UNITED NATIONS, Nov 21 (Reuter) - U.S. Ambassador Madeleine Albright said on Thursday that too many governments, defying world trends toward democracy, still ruled by coercion rather than popular consent.

Addressing a U.N. committee, she pointed to Burma, Iraq, Sudan, Nigeria, Cuba, Burundi, Afghanistan and the Balkans, among others, which are under scrutiny by the General Assembly and other bodies for human right abuses.

But she also said Washington remained concerned about China's sentencing of prominent dissidents and its heavy-handedness in Tibet. China, a permanent member of the Security Council, has not been targeted by the U.N. assembly.

She said "the United States will continue to speak out in the area of human rights issues involving China in the future."

Calling the 20th century the "bloodiest century in human history," she said nations had to be aware not to repeat its horrors as the 21st century drew near.

Burma, for example, exhibited "a kind of rolling repression that ebbs and flows" with "each little opening succeeded by a crackdown."
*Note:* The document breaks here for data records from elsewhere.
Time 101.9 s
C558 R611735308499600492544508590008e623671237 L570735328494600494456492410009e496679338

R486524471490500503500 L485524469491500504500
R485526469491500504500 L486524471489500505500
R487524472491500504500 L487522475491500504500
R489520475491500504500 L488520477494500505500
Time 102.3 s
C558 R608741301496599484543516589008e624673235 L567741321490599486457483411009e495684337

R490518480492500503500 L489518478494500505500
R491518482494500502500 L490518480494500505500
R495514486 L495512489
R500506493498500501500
Nobel Prize winner Aung San Suu Kyi and her national League for Democracy were prevented from convening a party congress and she was recently harassed by "thugs who could not have acted without official support," Albright said.

She said the General Assembly should call for a genuine dialogue, for the release of political prisoners and an end to forced labour.

The Clinton administration was recently criticised by five U.S. senators from both parties for not making good on its threat to ban U.S. investments in Burma. Otherwise efforts to isolate the government would fail, they said.

In Afghanistan's civil war, she said human rights have been abused by almost every party to the fighting. Women and girls have been vicitimized by "draconian social decrees" issued by the Taleban faction, which controls Kabul.

"As the former Soviet Union learned the hard way, Afghans can be ferocious and determined fighters; their physical courage is unquestioned," she said. "What is required now is the moral courage needed to end the fighting and establish a broad-based government."

On other countries, Albright said:

Iraq: Saddam Hussein's government was the "most brutal and lawless on earth" and did not hesitate to torture and terrorise the Iraqi people, suppress civil and religious dissent and murder those suspected of opposing him.

Iran: U.N. reports indicate that summary execution, arbitrary detention, supression of civil liberties and religious freedom are still prevalent.

Sudan: Reports continue on torture, slavery, arbitrary arrests, religious persecution and interference with human rights. While both sides in the country's civil war are to blame, the government merits particular censure for bombing civilians and allegedly using cluster bombs.

Nigeria: The military government has not yet fulfilled promises for a transition to democracy and respect for human rights. The current electoral process is being manipulated to limit participation. Chief M.K.O. Abiola, the presumed winner of the 1993 military elections, is still in jail.